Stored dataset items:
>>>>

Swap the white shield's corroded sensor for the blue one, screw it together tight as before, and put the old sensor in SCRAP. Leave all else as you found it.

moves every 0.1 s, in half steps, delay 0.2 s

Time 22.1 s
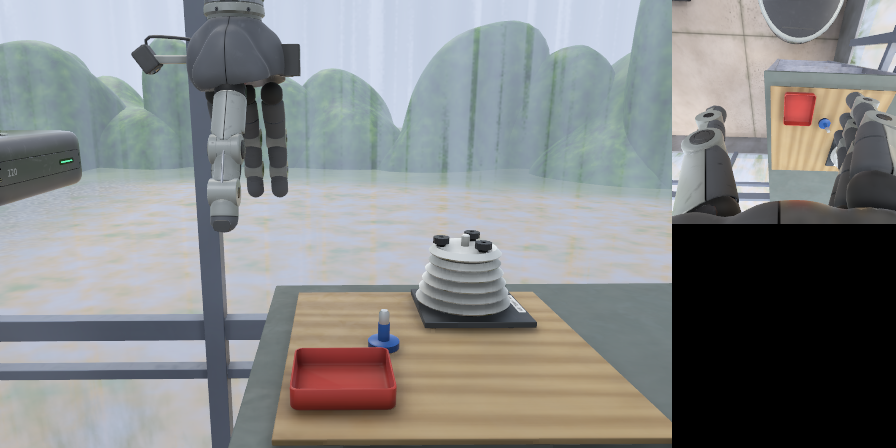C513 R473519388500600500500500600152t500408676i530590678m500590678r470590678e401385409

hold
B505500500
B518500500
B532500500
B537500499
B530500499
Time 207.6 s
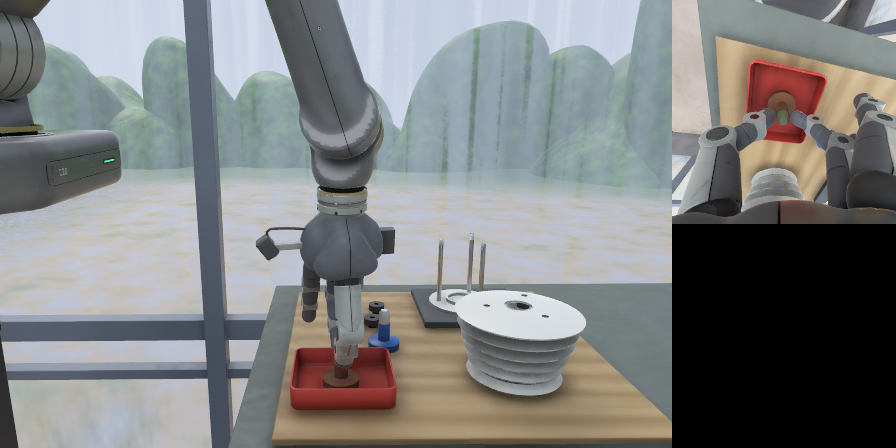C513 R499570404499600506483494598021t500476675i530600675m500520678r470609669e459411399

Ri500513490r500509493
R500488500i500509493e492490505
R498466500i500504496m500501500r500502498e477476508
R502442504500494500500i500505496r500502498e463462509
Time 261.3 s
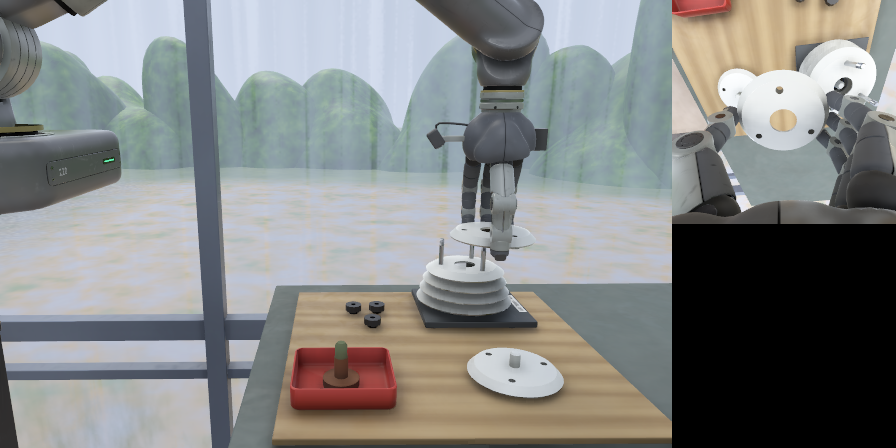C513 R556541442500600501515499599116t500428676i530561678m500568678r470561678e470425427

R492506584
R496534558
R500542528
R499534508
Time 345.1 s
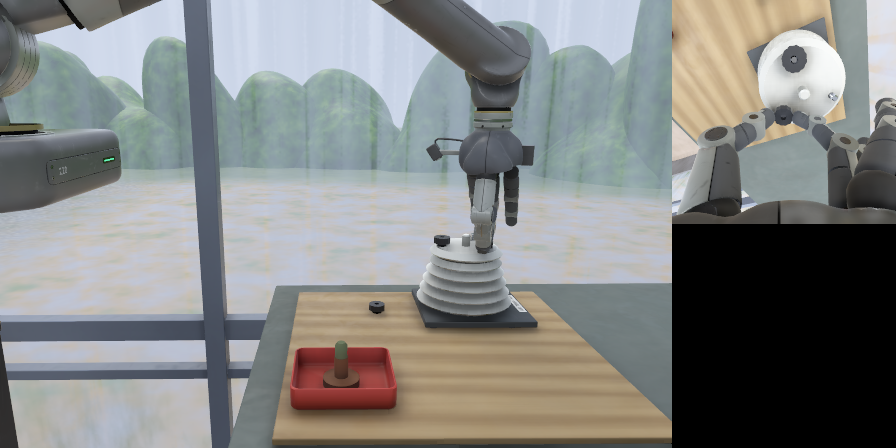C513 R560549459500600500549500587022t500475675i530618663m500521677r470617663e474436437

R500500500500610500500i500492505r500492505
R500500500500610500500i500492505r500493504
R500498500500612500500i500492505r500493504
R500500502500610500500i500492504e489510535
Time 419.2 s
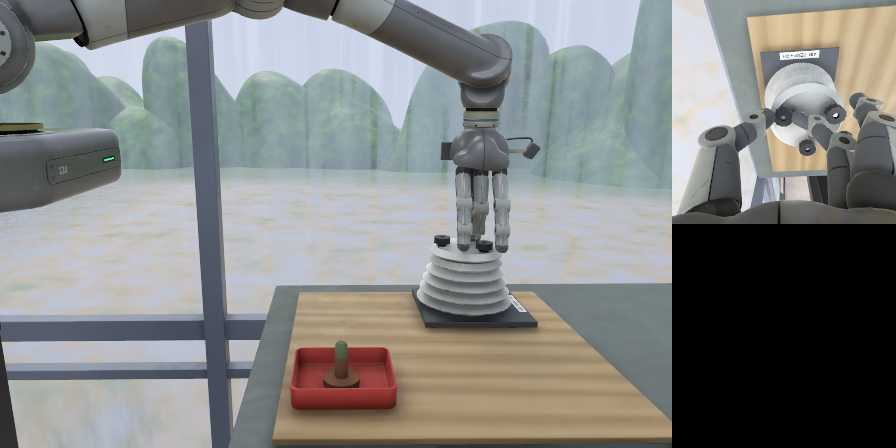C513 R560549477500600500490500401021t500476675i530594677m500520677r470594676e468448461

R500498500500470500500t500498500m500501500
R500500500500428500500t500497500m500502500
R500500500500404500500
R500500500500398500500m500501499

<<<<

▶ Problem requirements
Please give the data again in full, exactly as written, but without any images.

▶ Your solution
Swap the white shield's corroded sensor for the blue one, screw it together tight as before, and put the old sensor in SCRAP. Leave all else as you found it.

moves every 0.1 s, in half steps, delay 0.2 s

Time 22.1 s
C513 R473519388500600500500500600152t500408676i530590678m500590678r470590678e401385409

hold
B505500500
B518500500
B532500500
B537500499
B530500499
Time 207.6 s
C513 R499570404499600506483494598021t500476675i530600675m500520678r470609669e459411399

Ri500513490r500509493
R500488500i500509493e492490505
R498466500i500504496m500501500r500502498e477476508
R502442504500494500500i500505496r500502498e463462509
Time 261.3 s
C513 R556541442500600501515499599116t500428676i530561678m500568678r470561678e470425427

R492506584
R496534558
R500542528
R499534508
Time 345.1 s
C513 R560549459500600500549500587022t500475675i530618663m500521677r470617663e474436437

R500500500500610500500i500492505r500492505
R500500500500610500500i500492505r500493504
R500498500500612500500i500492505r500493504
R500500502500610500500i500492504e489510535
Time 419.2 s
C513 R560549477500600500490500401021t500476675i530594677m500520677r470594676e468448461

R500498500500470500500t500498500m500501500
R500500500500428500500t500497500m500502500
R500500500500404500500
R500500500500398500500m500501499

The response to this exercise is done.